Will: Yeah, I mean, I don't know if it's a strategy or not. I do think that's a problem. Yeah, [crosstalk]. 

 

Dan: You can have the two-volume book. Some of the case book publishers do that. So, that's my pitch. I found one typo in the whole book. 

 

Will: [crosstalk]

 

Dan: Yeah, no, it was pretty well done. 

 

Will: Thanks.

 

[Divided Argument theme]

 

Dan: All right, well, thanks very much for listening. If you like the show, please rate and review on the Apple Podcasts app or wherever else you get your podcasts. And please also share the episode with anyone in the world who you think might find it interesting. Every week, we discover new people have learned about the show and some of them actually like it.
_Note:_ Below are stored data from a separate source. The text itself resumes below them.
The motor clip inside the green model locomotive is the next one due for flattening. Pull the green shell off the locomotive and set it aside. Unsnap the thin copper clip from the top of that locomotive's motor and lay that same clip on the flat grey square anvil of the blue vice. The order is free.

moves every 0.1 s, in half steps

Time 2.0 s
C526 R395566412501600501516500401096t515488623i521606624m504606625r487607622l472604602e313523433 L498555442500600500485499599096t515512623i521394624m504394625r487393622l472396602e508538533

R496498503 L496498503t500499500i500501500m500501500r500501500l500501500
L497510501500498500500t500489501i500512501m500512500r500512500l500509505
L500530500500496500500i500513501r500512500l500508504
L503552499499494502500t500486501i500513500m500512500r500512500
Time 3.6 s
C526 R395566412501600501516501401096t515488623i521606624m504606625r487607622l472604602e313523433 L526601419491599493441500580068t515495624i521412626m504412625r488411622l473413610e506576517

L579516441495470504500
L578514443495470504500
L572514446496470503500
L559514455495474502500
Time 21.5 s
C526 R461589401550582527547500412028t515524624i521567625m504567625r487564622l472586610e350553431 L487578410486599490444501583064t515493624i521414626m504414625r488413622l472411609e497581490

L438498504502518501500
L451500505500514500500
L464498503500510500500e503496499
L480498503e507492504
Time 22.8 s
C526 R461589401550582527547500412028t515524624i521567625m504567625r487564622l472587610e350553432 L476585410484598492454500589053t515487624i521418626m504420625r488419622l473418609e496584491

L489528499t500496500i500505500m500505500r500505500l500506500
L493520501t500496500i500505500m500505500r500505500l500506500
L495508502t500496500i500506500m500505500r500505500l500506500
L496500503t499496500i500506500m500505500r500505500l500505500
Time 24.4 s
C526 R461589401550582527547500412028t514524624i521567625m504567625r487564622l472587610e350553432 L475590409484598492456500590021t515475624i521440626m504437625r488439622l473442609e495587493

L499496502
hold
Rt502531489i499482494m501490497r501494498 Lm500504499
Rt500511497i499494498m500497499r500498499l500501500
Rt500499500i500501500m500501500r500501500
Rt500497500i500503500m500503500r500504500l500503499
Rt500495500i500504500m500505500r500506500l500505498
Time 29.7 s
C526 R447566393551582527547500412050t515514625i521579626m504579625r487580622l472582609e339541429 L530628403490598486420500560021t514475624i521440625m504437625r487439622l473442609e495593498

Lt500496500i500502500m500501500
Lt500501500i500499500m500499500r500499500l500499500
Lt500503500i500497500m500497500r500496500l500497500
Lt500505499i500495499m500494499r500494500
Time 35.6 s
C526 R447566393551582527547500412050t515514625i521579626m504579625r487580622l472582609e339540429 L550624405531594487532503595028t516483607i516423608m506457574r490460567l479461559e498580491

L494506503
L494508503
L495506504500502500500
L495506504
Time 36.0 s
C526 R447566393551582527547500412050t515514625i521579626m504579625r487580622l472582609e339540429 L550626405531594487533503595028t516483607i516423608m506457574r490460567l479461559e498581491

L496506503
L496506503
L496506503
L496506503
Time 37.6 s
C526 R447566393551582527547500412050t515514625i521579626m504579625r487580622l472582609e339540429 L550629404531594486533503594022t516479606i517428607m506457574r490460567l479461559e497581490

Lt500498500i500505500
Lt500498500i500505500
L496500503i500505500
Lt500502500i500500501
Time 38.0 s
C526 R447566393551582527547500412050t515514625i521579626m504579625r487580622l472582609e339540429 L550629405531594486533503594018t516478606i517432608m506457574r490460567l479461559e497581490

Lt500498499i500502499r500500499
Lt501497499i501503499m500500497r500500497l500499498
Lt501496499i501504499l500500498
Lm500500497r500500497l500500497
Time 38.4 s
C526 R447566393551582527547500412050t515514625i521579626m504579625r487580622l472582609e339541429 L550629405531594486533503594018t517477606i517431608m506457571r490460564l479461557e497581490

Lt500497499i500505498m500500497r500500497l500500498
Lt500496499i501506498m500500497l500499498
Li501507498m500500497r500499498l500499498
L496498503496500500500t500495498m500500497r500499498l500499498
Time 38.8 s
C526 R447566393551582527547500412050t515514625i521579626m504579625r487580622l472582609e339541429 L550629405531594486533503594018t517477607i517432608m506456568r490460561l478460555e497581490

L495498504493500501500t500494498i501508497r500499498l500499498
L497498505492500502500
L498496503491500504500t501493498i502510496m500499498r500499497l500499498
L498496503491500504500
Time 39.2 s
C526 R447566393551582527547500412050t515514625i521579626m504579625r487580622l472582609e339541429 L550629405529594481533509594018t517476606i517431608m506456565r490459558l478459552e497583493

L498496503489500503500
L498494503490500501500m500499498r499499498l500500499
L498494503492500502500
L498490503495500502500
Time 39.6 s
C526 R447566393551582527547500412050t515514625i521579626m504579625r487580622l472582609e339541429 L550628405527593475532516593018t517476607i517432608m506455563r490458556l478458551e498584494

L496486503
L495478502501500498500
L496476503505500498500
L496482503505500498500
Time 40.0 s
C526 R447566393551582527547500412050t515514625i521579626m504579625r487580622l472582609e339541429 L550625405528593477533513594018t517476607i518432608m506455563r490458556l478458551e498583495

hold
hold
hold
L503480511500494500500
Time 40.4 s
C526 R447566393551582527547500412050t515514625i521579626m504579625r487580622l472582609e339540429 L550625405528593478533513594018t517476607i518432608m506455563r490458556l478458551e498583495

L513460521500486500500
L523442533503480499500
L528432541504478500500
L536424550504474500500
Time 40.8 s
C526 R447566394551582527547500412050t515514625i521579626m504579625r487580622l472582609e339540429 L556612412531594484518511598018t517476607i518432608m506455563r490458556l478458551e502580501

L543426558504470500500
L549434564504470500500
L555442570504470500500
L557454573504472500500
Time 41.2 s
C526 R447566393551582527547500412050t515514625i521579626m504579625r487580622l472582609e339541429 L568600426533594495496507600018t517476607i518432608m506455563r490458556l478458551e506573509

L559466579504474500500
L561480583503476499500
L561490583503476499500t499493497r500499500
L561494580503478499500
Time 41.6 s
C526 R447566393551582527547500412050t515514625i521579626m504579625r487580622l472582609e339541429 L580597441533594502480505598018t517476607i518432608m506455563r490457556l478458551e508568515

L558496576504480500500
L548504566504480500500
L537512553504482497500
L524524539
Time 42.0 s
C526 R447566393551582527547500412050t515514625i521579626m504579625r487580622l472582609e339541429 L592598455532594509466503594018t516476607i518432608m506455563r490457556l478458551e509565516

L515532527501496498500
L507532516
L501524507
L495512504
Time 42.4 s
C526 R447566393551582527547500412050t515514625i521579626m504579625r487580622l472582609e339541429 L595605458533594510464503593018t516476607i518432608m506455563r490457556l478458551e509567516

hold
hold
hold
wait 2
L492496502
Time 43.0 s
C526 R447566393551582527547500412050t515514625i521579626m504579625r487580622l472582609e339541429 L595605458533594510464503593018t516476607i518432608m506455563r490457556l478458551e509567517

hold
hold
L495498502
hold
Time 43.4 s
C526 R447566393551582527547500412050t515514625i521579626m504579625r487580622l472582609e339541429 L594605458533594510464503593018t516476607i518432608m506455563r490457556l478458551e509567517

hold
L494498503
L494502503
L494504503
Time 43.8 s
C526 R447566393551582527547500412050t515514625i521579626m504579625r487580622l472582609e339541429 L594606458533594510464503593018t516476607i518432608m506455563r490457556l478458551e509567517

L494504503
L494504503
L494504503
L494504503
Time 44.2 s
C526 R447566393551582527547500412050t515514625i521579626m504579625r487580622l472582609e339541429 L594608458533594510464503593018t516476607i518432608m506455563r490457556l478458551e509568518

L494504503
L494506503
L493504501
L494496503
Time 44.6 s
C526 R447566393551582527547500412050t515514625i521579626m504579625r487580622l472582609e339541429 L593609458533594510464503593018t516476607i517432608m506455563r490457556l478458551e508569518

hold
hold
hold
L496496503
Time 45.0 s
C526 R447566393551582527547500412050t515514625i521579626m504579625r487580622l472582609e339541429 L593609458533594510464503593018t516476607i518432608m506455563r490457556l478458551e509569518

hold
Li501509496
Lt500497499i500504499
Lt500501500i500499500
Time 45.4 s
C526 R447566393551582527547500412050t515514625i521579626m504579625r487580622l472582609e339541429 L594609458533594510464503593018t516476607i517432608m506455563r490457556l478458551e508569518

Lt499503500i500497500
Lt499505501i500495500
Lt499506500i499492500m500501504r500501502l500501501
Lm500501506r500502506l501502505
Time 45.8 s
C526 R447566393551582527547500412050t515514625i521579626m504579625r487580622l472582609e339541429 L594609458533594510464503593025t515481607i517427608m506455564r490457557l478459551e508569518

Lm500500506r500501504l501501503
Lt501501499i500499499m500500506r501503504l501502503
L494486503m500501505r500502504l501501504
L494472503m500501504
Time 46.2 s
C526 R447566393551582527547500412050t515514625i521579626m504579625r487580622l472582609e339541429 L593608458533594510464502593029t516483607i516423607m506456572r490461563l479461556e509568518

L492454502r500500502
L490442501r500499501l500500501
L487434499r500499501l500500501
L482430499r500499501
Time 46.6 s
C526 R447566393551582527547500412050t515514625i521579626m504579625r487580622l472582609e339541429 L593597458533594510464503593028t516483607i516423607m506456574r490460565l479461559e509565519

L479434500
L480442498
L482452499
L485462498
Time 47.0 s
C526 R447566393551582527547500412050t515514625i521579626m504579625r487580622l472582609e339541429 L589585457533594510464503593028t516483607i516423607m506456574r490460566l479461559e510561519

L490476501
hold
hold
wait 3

And so, continuing to spread the word would be great because we thrive, at least I do, on positive reinforcement.

 

Visit our website, dividedargument.com. We put transcripts of the episodes up fairly soon after they're released. store.dividedargument.com for t-shirts and other merchandise. Send us an email, pod@dividedargument.com. We do try to respond to those, sometimes manage to hit a couple of those today. And leave us a voicemail, 314-649-3790.

 

Will: Thanks to the Constitutional Law Institute for sponsoring all of our endeavors. We're going to be heading into hopefully peak Supreme Court season in the next month, month and a half. So, I'm hoping we can really ramp up our listenership, maybe even do some episodes in a timely, predictable fashion. 

 

Dan: Anything is possible. And if there's a long delay between this and our next episode, it will be because the police department of the city of St. Louis has decided to hold me incommunicado because I endorsed a Supreme Court decision potentially expanding their liability under Title VII. 

 

Will: Would that be some harm? 

 

Dan: Not to our listeners, but to me.